Results

The following content demonstrates the full Maxent prediction report, weights determined by Maxent, visual presentations of prediction result done by using MCE and Maxent respectively, and a MCE-Maxent overlay result.

 

The full Maxent report is attached below and we were able to discover significant results of each variable’s weighted distribution for our MCE (Multi-criteria evaluation). The output of the maxent model would calculate potential locations of affordable housing based on our criteria and measure the importance of each individual variable.

Source file: Maxent-model-for-Affordable-Housing

 

Variable Percent contribution Permutation importance
Skill training center 38.2 21.7
Adult education 22 22.1
Crime rate 14.9 7.6
Hospital 9.8 11.7
Subway Station 6.3 17.1
Low income population 5 5.6
Mental health Centre 3.8 14.2

From the variable contribution table of the Maxent model attached above, it displays skill centers that are the most important factor with a 38.2% contribution to our existing sample. It would be considered the most in the development of constructing potential affordable housing considering their locations, and mental service centers contributed less at 3.8%. The permutation importance measures how much geography mattered for those variables, and in case they had been located somewhere else in our training site. The percent contribution outlines the weighted percentage of each variable that is applied to the result 1. skill training center  2. Adult education 3. Crime rate 4.Hospital 5.Subway Station 6. Mental health Centre. The results of the Maxent model would be influenced the most due to adult education and highlighted by permutation importance.  

 

The following maps demonstrate our results by applying MCE and Maxent:

Please note that unless stated otherwise, projection for all maps is UTM NAD 1983 Zone 17 in this page

Figure 1: The prediction for potential affordable housing locations based on increasing the number of affordable housing by 500 using MCE and before adding constraints.

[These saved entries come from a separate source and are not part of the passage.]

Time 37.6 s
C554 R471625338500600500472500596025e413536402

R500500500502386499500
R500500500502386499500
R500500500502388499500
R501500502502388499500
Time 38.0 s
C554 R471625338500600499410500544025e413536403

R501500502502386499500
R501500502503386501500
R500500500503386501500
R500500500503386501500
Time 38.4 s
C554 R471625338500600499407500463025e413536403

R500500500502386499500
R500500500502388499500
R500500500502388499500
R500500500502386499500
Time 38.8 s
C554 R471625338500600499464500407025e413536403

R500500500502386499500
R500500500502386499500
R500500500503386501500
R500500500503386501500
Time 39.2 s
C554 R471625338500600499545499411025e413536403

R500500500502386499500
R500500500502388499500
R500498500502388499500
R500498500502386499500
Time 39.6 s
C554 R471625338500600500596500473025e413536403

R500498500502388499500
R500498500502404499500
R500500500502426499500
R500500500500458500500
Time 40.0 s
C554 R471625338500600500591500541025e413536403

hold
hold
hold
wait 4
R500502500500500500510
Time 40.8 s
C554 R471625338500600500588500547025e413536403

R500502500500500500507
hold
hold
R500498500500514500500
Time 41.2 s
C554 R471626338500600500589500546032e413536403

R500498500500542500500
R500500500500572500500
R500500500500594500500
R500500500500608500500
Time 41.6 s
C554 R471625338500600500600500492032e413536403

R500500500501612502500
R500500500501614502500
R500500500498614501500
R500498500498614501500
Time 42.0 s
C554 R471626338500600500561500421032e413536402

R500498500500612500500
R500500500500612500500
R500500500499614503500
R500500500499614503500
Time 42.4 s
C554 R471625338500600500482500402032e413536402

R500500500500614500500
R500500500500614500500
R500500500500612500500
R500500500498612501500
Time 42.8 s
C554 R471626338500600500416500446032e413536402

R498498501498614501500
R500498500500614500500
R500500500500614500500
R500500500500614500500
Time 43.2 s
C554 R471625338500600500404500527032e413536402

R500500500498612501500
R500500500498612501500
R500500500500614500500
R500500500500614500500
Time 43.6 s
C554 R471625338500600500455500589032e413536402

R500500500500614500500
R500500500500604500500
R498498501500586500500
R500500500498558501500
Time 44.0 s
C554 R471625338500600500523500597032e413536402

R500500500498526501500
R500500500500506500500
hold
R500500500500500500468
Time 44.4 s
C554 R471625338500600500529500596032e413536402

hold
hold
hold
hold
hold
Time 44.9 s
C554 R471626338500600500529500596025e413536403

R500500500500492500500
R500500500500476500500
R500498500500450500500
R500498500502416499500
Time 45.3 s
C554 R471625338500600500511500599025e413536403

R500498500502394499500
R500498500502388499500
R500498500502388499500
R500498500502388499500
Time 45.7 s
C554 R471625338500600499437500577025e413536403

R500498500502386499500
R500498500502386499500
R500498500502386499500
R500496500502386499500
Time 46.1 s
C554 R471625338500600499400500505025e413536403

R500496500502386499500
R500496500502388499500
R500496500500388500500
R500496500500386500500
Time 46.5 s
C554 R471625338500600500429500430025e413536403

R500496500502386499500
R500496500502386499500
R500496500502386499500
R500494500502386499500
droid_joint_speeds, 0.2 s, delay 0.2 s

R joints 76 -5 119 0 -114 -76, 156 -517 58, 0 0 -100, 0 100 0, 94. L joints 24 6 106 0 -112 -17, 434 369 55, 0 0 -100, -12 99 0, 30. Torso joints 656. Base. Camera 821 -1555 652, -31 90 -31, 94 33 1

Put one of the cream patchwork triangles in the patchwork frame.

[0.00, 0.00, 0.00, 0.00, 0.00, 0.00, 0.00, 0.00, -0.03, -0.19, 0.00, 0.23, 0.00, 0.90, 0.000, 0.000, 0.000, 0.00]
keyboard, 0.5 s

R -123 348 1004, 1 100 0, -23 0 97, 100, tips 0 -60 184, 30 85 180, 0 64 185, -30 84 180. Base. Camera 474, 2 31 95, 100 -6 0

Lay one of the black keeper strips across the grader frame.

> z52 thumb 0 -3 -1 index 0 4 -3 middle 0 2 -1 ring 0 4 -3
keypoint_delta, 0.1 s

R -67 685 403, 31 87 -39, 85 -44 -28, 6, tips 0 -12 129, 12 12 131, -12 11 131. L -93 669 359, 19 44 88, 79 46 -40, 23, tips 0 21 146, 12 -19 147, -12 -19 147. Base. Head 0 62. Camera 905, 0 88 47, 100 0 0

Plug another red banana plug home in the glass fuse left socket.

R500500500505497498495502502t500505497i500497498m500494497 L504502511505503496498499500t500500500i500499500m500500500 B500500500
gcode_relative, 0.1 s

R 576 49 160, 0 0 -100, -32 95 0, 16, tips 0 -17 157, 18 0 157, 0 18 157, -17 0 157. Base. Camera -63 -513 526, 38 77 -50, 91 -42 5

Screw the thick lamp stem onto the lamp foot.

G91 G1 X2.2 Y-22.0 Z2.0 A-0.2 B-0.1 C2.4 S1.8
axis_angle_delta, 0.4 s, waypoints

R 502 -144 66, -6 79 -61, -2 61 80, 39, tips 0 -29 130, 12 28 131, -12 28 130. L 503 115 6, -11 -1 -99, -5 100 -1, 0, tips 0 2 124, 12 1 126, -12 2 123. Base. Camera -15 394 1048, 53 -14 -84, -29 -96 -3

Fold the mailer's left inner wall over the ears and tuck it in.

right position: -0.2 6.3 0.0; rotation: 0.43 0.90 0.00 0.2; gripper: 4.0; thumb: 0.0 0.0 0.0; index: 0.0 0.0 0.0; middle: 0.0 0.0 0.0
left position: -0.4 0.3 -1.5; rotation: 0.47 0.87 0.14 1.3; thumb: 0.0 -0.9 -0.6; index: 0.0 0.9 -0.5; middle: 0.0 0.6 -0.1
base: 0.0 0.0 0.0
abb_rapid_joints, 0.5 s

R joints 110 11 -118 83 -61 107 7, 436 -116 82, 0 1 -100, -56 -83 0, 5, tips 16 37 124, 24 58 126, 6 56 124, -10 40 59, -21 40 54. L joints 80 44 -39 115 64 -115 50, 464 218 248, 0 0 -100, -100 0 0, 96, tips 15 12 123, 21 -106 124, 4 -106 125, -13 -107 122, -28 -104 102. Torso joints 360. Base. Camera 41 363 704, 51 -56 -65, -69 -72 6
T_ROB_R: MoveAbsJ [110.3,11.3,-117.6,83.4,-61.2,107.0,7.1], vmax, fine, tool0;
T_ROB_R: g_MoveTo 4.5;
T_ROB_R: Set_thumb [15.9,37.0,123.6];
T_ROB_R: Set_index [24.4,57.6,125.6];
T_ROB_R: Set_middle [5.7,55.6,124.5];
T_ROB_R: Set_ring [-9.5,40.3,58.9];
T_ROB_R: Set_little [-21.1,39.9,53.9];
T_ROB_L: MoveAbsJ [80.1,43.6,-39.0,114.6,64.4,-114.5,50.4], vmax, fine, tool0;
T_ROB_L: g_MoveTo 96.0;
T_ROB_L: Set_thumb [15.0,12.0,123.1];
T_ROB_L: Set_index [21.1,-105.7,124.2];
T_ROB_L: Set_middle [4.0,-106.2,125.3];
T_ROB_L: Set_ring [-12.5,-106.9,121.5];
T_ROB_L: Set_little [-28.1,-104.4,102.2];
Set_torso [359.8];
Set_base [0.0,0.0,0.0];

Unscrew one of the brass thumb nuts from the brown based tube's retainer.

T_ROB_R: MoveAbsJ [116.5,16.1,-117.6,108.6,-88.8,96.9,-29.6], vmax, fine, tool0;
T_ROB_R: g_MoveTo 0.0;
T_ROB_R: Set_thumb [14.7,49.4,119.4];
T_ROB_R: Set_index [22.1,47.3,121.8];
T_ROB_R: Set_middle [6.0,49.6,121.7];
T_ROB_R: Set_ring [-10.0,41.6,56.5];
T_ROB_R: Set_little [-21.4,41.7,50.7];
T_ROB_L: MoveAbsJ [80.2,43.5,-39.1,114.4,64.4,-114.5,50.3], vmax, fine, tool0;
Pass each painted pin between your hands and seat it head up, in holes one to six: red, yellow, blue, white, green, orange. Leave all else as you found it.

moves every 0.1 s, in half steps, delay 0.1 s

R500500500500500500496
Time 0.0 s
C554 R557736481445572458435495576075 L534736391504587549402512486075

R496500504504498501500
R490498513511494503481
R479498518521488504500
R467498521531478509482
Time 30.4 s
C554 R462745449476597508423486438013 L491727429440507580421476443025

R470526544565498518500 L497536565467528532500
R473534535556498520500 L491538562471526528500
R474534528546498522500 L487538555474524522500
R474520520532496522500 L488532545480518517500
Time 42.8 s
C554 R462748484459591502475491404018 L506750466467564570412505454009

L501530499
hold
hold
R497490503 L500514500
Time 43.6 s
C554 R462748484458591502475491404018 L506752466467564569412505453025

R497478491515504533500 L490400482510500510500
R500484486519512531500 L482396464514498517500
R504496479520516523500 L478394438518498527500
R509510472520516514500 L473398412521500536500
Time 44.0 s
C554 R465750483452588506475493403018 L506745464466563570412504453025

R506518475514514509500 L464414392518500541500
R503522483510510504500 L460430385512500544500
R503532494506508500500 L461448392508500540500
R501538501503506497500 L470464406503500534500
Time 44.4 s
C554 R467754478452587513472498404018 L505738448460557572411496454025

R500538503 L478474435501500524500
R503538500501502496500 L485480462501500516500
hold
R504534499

Figure 1 is an output of MCE that provide information on the applicable area of affording housing versus non-applicable area before applying constraints. Assuming that we want to add the number of affordable housing by 500 sites, and we can better understand the most suitable location for building new affordable housing. We want to make sure there is still enough affordable housing shown on the map after adding constraint. The grey areas are parts that are not applicable because the locations selected are based on those that best fit the criteria for affordable housing and produced by MCE. The image does not include constraints.

 

Figure 2: The prediction for potential affordable housing locations after applying constraints and based on increasing the number of affordable housing by an additional 10% using MCE

Figure 2 shows the most applicable area for building new affordable after applying constraint.  This shows the results after applying constraints to figure 1 zoning areas (based on current Zoning By-law 569-2013) that are not applicable to affordable housing construction.  It shows the areas allocated to potential affordable housing after being narrowed. 

 

Figure 3: The prediction for potential affordable housing locations derived from the maxent model

Figure 3 provides the results of potential affordable housing locations based on the maxent output. The areas that are the darkest reflect the least suitable location for housing. The lighter color reflects more confidence as a suitable location for affordable housing based on our criteria and produced by the maxent model.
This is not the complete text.